It is tempting at best and annoying at worst for US-based businesses to ignore European Privacy Laws. How does GDPR even affect us? These regulations have some serious risk — you may need it more than you think.
EU laws may not sound very important for US-based companies but consider this – the US is the largest partner for EU exports and the second-largest partner for EU imports. The EU exported almost $400 billion and imported more than $200 billion with the US in 2019 alone. That’s a lot of cookies.
What Is the GDPR?
The European GDPR (General Data Privacy Regulation) came into effect in 2018. The law came onto the books in 2016 and Europeans were given two years’ worth of grace to become compliant.
The regulation is much bigger than letting you know a website is asking you to accept a cookie or storing your IP address. This regulation is important because it improves the protection of European data subjects’ rights. It does this by clarifying how companies that process customer data must safeguard those rights.
My Business Isn’t in Europe
GDPR legislation regulates any international company based outside the European Union that has activities within it. Organizations that store or process the personal data of EU residents (or their staff living in the EU) are subject to this regulation. That affects not only European companies, but also many US companies — even if they do not have a physical presence there. Your company only needs to be processing or retaining data collected about EU residents while they are in the EU to fall under the jurisdiction.
While it’s safe to assume multinational or subsidiary companies established in the EU are subject to rules that regulate data transfers between countries, even small US-based businesses — not explicitly targeting the EU — can be affected.
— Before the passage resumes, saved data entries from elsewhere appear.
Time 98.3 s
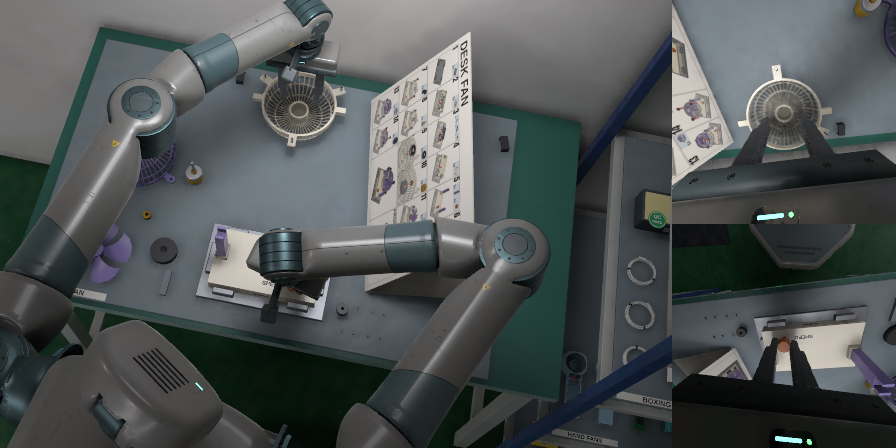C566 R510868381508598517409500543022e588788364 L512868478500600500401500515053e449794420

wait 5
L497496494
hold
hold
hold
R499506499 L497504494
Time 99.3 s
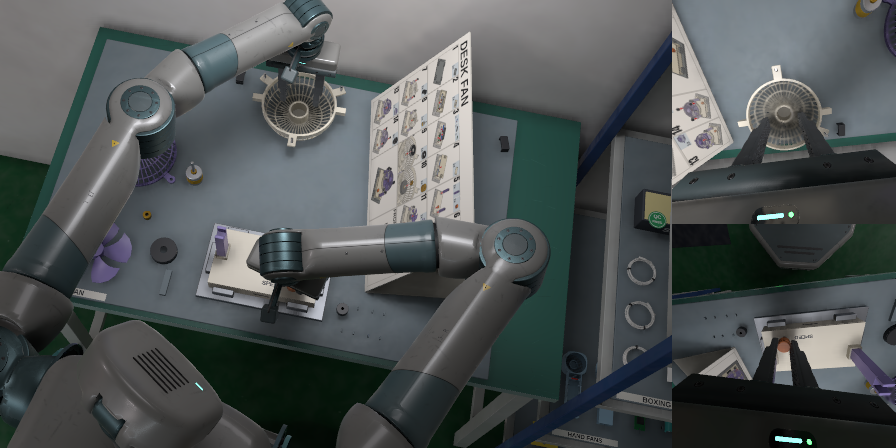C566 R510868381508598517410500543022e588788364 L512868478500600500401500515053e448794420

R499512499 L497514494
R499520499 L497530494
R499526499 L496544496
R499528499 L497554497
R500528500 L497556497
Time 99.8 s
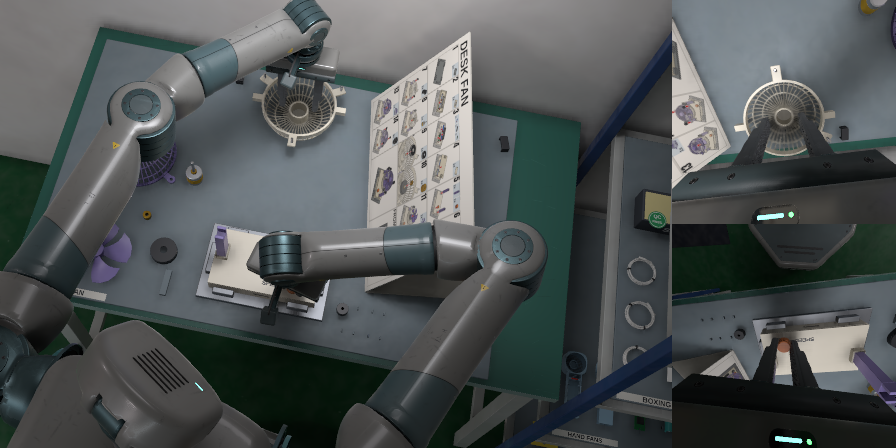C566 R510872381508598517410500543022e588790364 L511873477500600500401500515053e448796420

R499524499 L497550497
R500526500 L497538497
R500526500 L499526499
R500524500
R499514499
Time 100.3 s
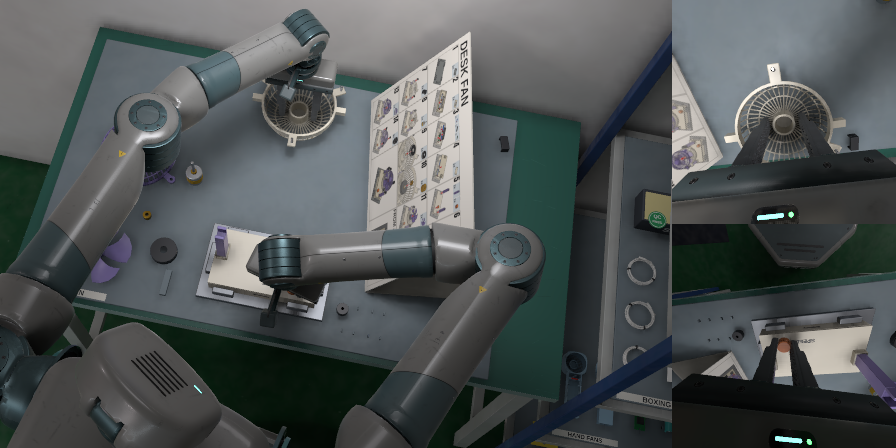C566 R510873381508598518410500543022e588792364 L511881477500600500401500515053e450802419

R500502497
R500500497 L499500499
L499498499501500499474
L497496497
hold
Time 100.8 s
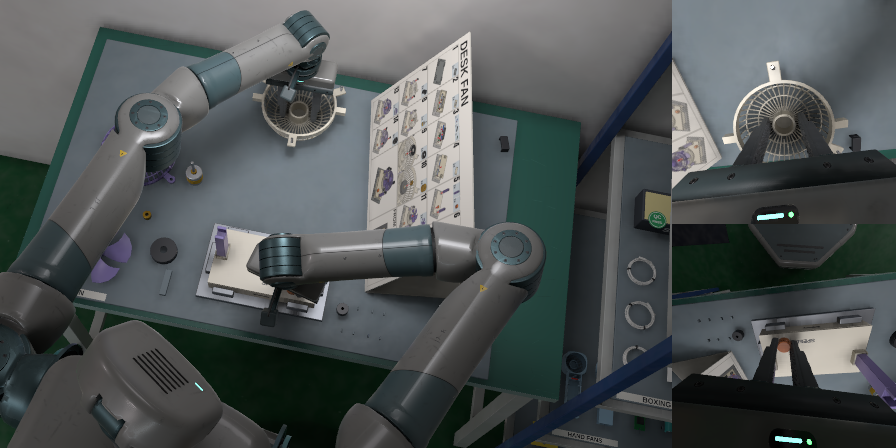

Small businesses probably have a website and the chances are high that some of their website traffic comes from the EU. This means the regulation will apply to your business.
What is My GDPR Risk?
The maximum fine for a data violation under the GDPR is 20 million euro or 4% of a company’s global revenue. There are no similar regulations to the GDPR in the US, but most states have laws regarding data collection and requirements. States like California are modeling their legislation after GDPR.
With the global marketplace exchanging personal data via websites and apps, such a regulation to pass in the US is more likely than not.
Stay Ahead of the Curve
The best business strategy is to get ahead of the curve now and avoid the rush. While GDPR may seem a chaotic headache, there are definite advantages to making online interactions more private. Of course, the upside is protecting your customer’s data and respecting their privacy.